他笑道:“快吃吧,吃饱了才有力气折腾不是。”
*
七娘吃得很饱。
她躺在谭娘子亲自铺好的软乎乎的床榻上,开始琢磨着怎么折腾人。
冯氏背后是高力士,看以往高力士为人处事的态度,这冯氏应当也不会主动惹事,跟陛下对着干。如今观望,只是怕得罪了杨思勖;
宁氏和冼氏虽然分别是蛮族与越人④,但族中主家都已有人出任刺史,是与张九龄绑在一条船上的蚂蚱;
只有陈氏,竟然捆上了杨思勖,真是找抽!
七娘揉着肚子,想到陈氏阻止张阿翁修路的借口,不由心中一动。
说什么开山不易,那大庾岭是一点一点挖开的,确实不易,但若是炸开呢?
七娘一骨碌从床上坐起身,从虚空中召出光屏,激动地兑换了自己好奇许久的选项——【火.药】。
这东西听着就很有威力,拿来试试,定能吓趴陈氏。
次日清晨。
看了大半宿火药资料的七娘还能起个大早,一溜烟跑到张九龄院子里。张都督今日在府中处理公务,正与谭氏说着闲话,见七娘过来,笑道:“正说你这个鬼灵精的呢。”

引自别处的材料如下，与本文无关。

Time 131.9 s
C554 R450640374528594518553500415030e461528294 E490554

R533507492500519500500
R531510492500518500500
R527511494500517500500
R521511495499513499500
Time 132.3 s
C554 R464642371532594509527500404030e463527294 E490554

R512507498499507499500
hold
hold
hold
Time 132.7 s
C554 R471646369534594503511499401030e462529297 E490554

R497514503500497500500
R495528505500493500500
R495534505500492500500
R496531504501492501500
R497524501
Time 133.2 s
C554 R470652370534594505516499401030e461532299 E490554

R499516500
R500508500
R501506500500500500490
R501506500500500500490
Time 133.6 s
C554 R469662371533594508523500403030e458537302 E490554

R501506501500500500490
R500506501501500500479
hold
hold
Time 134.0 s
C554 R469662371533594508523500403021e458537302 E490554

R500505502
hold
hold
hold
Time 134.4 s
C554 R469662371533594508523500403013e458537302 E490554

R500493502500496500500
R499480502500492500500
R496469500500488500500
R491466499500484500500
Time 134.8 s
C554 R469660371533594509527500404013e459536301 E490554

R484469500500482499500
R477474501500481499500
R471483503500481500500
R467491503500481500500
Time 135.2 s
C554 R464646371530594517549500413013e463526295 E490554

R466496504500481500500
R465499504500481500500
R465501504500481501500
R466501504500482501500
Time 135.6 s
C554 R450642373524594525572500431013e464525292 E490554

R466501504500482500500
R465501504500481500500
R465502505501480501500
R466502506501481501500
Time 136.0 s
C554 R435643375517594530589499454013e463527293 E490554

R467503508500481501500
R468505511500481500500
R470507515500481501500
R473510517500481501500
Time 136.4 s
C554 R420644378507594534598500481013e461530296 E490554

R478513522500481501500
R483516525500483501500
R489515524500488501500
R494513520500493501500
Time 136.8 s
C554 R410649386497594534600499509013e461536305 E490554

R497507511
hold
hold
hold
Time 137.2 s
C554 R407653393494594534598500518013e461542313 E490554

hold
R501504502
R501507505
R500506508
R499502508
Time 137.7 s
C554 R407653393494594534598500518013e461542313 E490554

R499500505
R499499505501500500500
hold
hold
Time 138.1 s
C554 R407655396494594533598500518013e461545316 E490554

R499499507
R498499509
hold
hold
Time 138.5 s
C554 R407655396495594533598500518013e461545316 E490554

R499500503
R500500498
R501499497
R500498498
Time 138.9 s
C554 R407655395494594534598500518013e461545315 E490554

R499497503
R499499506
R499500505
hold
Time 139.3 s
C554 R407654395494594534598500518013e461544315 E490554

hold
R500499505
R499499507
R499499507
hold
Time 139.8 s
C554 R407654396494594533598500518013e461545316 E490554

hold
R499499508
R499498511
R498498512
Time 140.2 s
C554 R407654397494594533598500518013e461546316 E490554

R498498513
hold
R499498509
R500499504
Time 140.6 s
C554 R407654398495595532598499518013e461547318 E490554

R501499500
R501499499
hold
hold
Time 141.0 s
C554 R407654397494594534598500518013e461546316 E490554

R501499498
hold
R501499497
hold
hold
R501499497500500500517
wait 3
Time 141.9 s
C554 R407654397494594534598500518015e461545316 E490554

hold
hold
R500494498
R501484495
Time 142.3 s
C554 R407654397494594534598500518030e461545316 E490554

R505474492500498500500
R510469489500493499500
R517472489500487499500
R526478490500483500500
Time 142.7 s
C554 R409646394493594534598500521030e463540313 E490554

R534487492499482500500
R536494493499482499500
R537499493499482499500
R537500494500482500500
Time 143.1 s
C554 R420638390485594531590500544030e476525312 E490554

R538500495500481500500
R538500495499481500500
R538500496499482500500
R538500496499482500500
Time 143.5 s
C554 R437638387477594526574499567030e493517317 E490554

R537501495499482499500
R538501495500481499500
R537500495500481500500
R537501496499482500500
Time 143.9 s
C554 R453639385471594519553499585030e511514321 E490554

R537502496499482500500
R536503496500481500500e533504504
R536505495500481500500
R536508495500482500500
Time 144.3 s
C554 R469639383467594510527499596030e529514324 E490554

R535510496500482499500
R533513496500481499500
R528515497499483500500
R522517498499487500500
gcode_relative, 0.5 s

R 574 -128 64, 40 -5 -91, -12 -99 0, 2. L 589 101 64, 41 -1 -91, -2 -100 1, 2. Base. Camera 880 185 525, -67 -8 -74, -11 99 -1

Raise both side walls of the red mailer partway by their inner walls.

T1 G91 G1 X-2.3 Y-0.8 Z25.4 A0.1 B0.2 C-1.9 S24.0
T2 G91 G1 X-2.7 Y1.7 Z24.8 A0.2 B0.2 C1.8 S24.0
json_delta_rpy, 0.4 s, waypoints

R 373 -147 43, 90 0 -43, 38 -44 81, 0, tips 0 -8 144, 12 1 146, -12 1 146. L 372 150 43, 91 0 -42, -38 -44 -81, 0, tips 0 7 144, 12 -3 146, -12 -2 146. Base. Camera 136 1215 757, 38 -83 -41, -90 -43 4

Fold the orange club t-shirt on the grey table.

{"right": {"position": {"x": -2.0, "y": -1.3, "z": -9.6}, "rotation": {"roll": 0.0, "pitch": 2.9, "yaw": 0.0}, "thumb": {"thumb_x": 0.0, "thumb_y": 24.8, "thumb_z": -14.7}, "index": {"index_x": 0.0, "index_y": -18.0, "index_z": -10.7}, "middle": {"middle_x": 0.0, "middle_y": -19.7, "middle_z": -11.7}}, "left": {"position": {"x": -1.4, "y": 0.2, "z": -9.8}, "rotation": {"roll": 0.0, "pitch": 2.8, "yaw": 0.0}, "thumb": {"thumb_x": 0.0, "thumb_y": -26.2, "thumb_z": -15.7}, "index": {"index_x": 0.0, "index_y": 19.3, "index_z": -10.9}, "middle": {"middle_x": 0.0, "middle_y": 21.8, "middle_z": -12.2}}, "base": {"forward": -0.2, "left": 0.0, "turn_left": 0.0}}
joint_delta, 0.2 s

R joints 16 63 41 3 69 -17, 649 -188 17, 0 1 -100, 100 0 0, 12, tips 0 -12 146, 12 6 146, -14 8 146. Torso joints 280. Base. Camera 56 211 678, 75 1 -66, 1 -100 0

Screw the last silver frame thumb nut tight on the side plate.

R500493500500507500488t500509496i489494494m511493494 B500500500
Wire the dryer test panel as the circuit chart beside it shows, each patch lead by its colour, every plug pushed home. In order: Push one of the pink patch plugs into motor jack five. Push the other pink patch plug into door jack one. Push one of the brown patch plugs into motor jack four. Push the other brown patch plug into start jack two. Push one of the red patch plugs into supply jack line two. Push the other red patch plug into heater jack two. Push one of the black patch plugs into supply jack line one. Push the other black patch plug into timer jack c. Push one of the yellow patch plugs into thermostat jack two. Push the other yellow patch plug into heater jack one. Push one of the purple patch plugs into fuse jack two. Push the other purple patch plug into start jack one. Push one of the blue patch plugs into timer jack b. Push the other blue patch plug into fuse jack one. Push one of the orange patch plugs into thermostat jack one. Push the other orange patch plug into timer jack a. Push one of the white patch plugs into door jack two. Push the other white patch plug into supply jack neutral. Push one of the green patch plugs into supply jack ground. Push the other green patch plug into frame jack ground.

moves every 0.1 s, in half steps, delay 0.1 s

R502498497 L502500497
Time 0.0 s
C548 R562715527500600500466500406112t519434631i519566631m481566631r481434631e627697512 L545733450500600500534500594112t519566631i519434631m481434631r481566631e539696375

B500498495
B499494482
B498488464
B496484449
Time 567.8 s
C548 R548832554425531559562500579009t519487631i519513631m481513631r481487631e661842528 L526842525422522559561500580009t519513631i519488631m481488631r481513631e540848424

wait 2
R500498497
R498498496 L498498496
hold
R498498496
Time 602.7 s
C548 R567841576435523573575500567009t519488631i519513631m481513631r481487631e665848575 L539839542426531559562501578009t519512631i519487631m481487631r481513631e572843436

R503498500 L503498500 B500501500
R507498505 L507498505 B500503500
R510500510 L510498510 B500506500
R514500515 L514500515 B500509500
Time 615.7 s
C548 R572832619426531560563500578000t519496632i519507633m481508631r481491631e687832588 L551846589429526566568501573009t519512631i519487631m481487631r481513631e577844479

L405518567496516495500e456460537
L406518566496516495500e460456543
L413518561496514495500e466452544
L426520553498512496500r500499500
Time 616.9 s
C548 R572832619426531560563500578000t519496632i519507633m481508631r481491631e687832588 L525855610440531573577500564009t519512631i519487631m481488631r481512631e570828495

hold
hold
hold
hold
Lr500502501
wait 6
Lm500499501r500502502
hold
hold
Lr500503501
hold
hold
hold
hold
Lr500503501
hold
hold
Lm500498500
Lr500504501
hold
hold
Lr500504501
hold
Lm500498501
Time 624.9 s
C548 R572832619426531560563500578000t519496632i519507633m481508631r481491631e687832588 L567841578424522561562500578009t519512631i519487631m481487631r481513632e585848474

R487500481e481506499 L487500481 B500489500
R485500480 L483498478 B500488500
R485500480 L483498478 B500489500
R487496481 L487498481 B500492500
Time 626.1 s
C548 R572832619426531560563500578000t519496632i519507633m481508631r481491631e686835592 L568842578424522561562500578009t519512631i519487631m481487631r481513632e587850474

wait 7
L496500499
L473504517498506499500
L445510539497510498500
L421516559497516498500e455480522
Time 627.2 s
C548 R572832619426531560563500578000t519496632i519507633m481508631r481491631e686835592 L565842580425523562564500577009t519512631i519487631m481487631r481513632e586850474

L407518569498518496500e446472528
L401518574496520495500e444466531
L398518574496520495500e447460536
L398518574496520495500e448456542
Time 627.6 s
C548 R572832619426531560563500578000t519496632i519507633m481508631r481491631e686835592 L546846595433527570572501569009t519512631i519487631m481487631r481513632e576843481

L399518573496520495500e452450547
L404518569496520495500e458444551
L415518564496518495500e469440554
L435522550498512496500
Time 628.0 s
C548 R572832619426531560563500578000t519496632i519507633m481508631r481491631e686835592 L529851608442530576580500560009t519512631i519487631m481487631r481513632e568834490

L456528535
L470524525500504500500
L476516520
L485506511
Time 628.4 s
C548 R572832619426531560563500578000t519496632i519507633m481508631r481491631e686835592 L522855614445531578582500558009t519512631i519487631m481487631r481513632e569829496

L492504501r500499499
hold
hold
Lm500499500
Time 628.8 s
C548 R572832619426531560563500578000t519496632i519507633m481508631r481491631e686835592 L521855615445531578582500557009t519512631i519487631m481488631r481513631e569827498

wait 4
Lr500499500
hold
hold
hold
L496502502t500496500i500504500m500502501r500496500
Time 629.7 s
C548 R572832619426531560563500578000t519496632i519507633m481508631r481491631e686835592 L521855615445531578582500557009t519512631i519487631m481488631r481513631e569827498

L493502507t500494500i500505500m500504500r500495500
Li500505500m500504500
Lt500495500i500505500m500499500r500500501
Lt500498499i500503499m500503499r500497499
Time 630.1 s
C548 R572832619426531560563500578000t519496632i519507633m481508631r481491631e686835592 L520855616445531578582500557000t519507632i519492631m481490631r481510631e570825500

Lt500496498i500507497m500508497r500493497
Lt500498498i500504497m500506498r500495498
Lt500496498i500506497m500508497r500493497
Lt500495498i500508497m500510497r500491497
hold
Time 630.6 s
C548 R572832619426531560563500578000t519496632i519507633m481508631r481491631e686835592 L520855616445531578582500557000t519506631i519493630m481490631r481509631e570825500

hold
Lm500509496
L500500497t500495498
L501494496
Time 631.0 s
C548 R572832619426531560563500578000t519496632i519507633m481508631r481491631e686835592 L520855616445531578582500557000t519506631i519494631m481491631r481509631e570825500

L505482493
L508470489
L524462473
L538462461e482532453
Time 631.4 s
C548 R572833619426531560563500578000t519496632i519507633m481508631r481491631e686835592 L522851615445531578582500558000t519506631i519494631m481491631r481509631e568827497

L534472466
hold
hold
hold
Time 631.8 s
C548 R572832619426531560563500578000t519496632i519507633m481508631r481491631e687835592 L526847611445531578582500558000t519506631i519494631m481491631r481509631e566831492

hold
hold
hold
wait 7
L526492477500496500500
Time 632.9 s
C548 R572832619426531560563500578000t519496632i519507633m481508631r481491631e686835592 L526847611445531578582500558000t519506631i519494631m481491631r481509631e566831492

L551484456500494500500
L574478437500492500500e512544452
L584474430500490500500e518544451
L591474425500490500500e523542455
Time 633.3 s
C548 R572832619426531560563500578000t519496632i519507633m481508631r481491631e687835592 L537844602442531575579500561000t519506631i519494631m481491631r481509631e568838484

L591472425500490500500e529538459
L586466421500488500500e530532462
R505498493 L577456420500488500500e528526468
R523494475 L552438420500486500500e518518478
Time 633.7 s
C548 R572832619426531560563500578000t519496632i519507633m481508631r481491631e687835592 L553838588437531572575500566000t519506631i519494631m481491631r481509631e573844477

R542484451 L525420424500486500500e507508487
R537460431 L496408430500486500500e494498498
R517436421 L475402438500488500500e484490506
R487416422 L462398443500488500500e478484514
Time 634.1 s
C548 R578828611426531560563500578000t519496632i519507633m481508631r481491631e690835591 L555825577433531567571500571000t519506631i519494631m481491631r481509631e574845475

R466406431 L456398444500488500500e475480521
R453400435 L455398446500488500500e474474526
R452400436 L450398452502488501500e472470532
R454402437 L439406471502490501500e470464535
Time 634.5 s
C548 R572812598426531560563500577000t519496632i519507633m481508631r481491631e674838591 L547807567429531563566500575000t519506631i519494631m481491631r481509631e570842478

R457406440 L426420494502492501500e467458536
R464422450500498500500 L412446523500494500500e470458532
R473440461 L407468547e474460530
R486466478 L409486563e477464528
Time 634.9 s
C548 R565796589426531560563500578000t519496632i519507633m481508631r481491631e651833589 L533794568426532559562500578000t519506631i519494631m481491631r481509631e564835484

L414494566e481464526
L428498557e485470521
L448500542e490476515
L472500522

七娘嘻嘻笑着见了礼,开门见山道:“阿翁,我有个东西想做,差了点材料。”
张九龄听到这熟悉的开场白,久违地有几分激动,他也不问七娘要做什么,扭头吩咐:“罗泽,看看七娘子需要什么,去采买回来。这段日子有什么吩咐,都由你来照应。”
罗泽便是先前去潮阳传信的使者,是张九龄进了都督府之后,确信可以用的忠义人。
罗泽刚躬身领了命,七娘便拽着人往外跑。
她要的东西也不多,只需硝石、木炭和硫磺,顺带再寻一位擅用硝石的工匠,免得误伤。
罗泽虽知道七娘不是寻常孩子,还是忍不住提醒:“硝石引火,怕是不安全。”
七娘便笑道:“放心吧,我才不会碰。专业的事情交给专业的人去做,我只负责动动嘴皮子。”
罗泽不知再说什么,只好领命出了门。
广州到底是岭南治所,不过半日,七娘需要的人和物便都凑齐了。罗泽办事心细,怕她又有什么密不外传的东西要做,还特意寻了个官身的可信工匠。